Relationship between predicted CVD risk and molecular variables. The predicted 3-year risk for a CVD event (myocardial infarction, stroke, or fatal CVD) is shown versus (a) the MBDA score and (bd) serum concentrations (ng/ml, natural log transformed) of the three biomarker variables in the MBDA-based CVD risk score, using the validation dataset (N = 10,275). R values are Spearman correlation coefficients. CVD cardiovascular disease, MBDA multi-biomarker disease activity

Discussion

We have used a cohort of over 30,000 RA patients to derive and internally validate an MBDA-based CVD risk score for use in patients with RA. This score reflects the contribution of systemic inflammation to CVD risk by including the MBDA score and three individual biomarkers, while also incorporating age and four clinical risk factors. The MBDA-based risk score accurately predicted CVD risk in terms of goodness of fit analyses in the internal validation cohort and in clinically relevant subgroups, including patients who did or did not have prior CVD, who were already taking statins, or had different levels of RA disease activity. The MBDA-based risk score discriminated CVD risk better than clinical models, assigning some patients to higher or lower risk categories compared with clinical assessment alone.

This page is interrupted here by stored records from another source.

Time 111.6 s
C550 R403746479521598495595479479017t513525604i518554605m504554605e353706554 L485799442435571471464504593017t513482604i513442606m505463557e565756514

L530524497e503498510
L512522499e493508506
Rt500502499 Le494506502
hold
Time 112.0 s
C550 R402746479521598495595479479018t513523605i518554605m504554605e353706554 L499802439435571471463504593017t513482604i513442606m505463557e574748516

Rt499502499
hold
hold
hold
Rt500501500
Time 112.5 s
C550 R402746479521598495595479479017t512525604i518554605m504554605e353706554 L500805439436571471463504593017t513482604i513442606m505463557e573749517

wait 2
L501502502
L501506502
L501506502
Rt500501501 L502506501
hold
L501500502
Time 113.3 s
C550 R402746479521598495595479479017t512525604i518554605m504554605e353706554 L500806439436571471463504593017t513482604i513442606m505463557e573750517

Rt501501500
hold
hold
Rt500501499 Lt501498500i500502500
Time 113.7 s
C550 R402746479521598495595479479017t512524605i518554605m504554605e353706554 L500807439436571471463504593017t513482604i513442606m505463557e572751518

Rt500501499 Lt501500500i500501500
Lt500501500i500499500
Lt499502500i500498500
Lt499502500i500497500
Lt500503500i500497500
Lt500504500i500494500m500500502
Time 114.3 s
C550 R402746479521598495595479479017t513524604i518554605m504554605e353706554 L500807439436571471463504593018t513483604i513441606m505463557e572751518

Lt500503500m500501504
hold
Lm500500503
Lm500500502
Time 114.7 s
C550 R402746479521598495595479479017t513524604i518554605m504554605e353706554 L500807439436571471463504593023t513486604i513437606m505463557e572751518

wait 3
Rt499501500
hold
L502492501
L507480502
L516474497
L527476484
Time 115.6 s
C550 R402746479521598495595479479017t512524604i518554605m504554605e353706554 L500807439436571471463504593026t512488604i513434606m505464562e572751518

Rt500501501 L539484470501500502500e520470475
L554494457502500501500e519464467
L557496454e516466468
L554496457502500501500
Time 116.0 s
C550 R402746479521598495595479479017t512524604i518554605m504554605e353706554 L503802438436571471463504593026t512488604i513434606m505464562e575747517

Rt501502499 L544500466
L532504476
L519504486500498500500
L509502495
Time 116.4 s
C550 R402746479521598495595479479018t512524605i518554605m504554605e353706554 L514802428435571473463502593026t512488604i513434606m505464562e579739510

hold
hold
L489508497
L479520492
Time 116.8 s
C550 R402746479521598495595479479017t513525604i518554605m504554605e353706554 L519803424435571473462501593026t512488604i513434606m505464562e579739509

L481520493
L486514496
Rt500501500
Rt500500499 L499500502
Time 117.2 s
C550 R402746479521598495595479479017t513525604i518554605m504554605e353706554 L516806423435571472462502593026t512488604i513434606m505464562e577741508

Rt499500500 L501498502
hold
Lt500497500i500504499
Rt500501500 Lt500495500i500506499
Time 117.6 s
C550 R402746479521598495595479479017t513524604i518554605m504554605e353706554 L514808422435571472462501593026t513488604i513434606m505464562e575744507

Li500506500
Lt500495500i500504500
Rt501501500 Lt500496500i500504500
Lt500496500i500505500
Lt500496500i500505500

This test is unique because it uses biomarker-based measurements to incorporate the contribution of RA inflammation to CVD risk in a more personalized way than by multiplying by a fixed value, such as 1.5 [6]. The MBDA score is a measure of RA disease activity that is also predictive of risk for radiographic progression. It was shown here and previously to be associated with the CVD risk [16], even though it was not originally developed for that purpose. MMP-3 and TNF-R1 were included in the final MBDA-based CVD risk score because in model building, they were positively associated with CVD risk independently of the MBDA score and other variables, which is consistent with previous reports of their role in cardiovascular risk [53,54,55].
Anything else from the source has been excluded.